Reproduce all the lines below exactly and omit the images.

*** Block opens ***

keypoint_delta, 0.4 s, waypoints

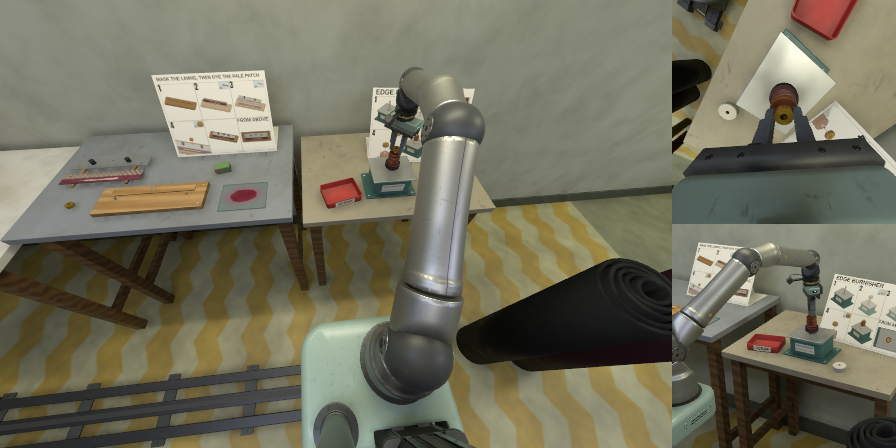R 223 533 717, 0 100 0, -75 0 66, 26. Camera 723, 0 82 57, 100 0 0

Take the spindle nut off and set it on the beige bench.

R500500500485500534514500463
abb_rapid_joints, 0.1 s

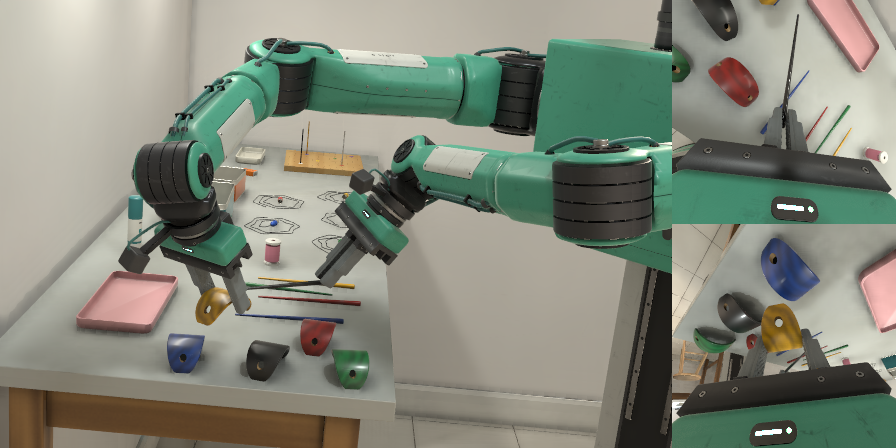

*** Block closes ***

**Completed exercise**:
keypoint_delta, 0.4 s, waypoints

R 223 533 717, 0 100 0, -75 0 66, 26. Camera 723, 0 82 57, 100 0 0

Take the spindle nut off and set it on the beige bench.

R500500500485500534514500463
abb_rapid_joints, 0.1 s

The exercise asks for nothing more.